Pochi altri gruppi hanno esordito con un botto così fragoroso e con tanta ricchezza di idee originali come gli Opeth con Orchid. Mi sovvengono tre titoli che, sebbene datati rispetto all’ opera in oggetto, tuttavia presentano alcune affinità col grande gruppo svedese, e precisamente A) Gentle Giant Omonimo 1970 (Tesi) B) Black Sabbath Omonimo 1970 (Antitesi) C) High Tide Sea Shanties 1969 (Sintesi).

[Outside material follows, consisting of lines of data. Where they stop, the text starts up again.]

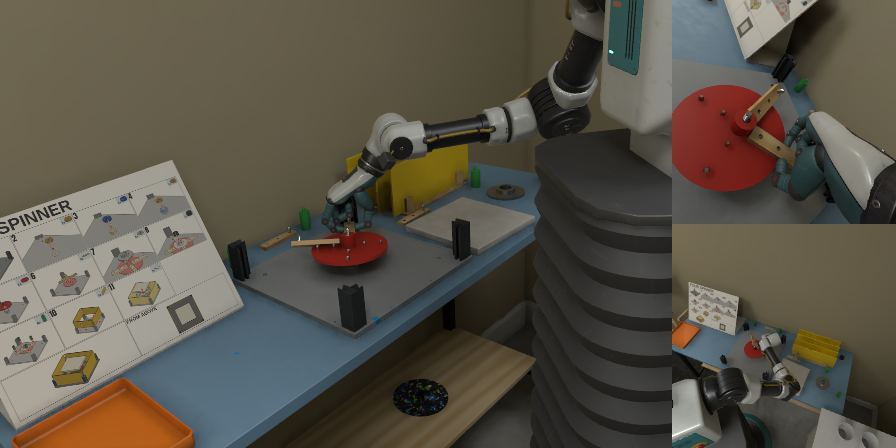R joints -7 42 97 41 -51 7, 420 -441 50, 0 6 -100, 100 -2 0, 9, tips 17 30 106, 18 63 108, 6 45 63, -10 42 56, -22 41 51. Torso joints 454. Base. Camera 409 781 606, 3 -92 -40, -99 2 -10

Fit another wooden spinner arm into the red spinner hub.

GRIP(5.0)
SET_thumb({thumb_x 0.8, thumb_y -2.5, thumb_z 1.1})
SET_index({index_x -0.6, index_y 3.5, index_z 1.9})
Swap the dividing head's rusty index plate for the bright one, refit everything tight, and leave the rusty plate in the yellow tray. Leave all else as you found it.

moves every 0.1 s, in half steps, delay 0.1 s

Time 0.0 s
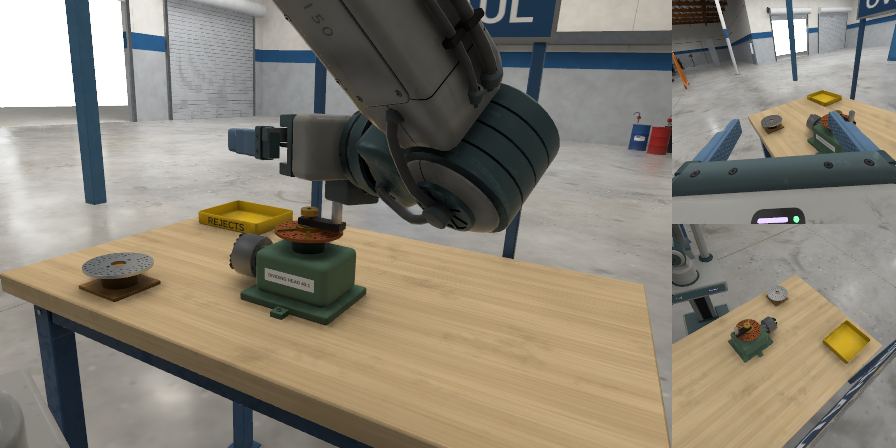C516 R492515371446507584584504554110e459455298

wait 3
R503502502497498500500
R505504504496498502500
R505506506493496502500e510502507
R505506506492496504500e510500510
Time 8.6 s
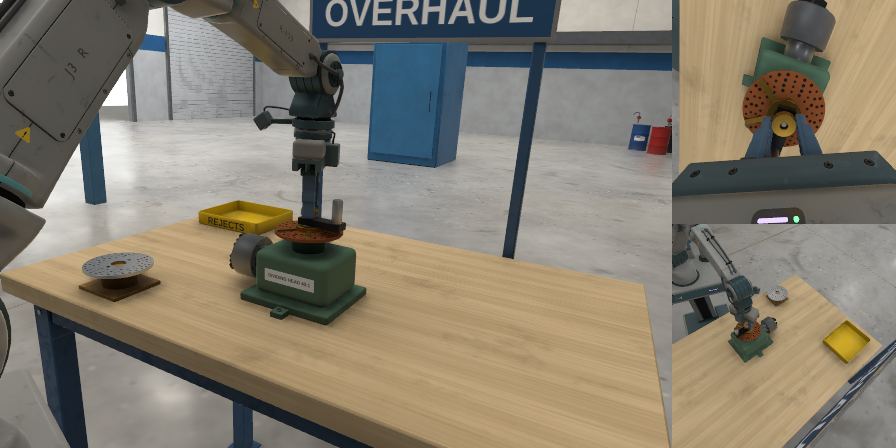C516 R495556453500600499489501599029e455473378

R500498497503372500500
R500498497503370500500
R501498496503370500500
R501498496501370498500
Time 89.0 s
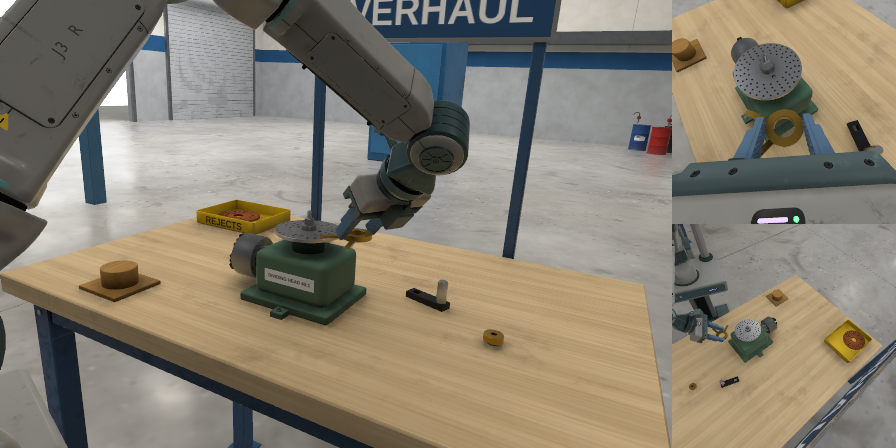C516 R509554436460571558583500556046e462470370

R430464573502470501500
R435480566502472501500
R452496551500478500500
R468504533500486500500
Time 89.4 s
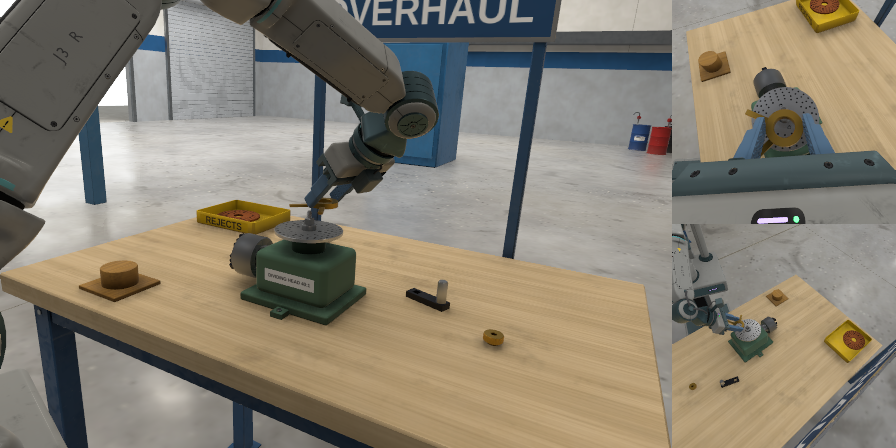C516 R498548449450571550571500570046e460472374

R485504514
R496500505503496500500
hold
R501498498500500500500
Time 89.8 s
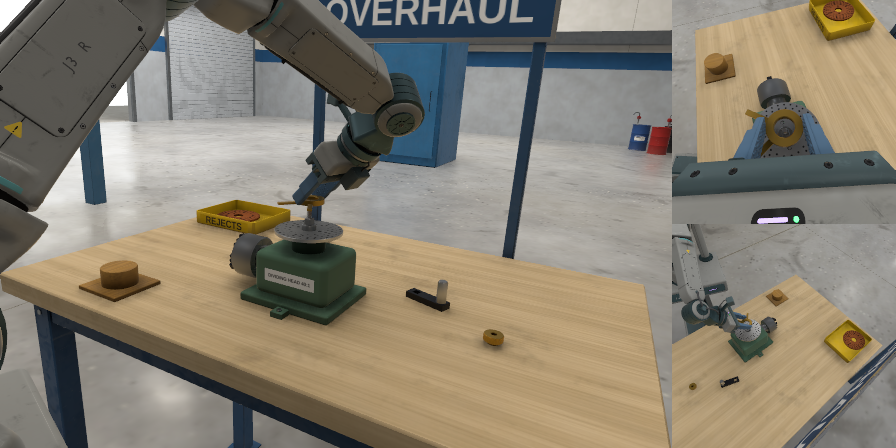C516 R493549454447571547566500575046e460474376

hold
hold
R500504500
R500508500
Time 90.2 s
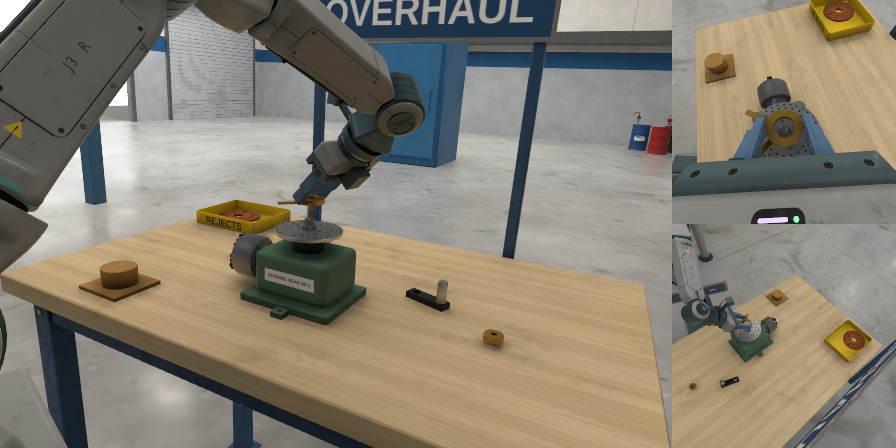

Non è un caso che mi sia riferito a classici del PROG, dell’ HARD e infine di un seminale DARK-PROG per introdurre il discorso su Orchid. Con quest’ opera prima la Band di Akerfeldt inaugura, o sarebbe meglio dire riprende, un modo di interpretare il prog-metal ben diverso da quello iper-tecnico dei Dream Theater i cui antesignani debbono essere rinvenuti piuttosto negli YES e nei RUSH. Qui invece si bada al contenuto piuttosto che alla forma, al primato dell' emozione sulla tecnica, alla fase della composizione rispetto a quella dell’ esecuzione. Il risultato finale è appunto un Dark-Prog colmo di tensione, gravido di oscura energia creativa.

Chiunque abbia ascoltato quel capolavoro che risponde al nome di Sea Shanties non può non essere stato colpito dalle sfuriate di chitarra elettrica alternate con il magico violino di Simon House. E’ un continuum roboante e drammatico di riffs durissimi ma anche sinistramente melodici che si susseguono alternandosi ad assolo che, a loro volta, ripiombano nel maelstrom incandescente di un groove in costante evoluzione. Ecco, questa sensazione l’ ho riavuta pari pari ascoltando Orchid. Anche qui le due chitarre di Lindgren ed Akerfeldt si rincorrono dando vita ad un continuum elettrico, fervido di creatività, in cui è difficile dire dove cessi il riff e cominci l’assolo, poiché entrambi confluiscono in un unico intenso fiume di lava sonoro, appena mitigato dalle escursioni acustiche che paradossalmente conferiscono ulteriore tensione al brano anziché distenderlo ed appianarlo. Tutti i brani di Orchid, se si escludono le peraltro deliziose divagazioni al piano e alla chitarra folk di Silhouette e Requiem, sono sostanziati di questo magma sonoro incandescente, tanto creativo quanto intenso. E non c’è davvero soluzione di continuità, alll’ ascoltatore non è concesso neppure un momento per respirare. Tutti i pezzi sono di un livello qualitativo altissimo, anche se spiccano le due gemme finali “The Twilight Is My Robe” e “The Apostle In Triumph” , in cui davvero gli Opeth si superano. Si ascolti la fuga-assolo all’ 8° minuto di “ The Twilight Is My Robe” : da brividi, mi ricorda il celeberrimo e sinistro assolo di War Pigs. L’ inizio del brano seguente, poi, è geniale e trascinante con l’ ascendere di una frenetica chitarra acustica a conferire ulteriore drammaticità ad un brano che già ne trasuda. Ragazzi se vi è piaciuto questo album, fidatevi, prendetevi pure “ Sea Shanties” degli “ High Tide” che ne è l’ archetipo, remoto nel tempo, ma molto vicino nello spirito e nel sound. Per maggiori informazioni rinvio alla mia rece di prossima redazione.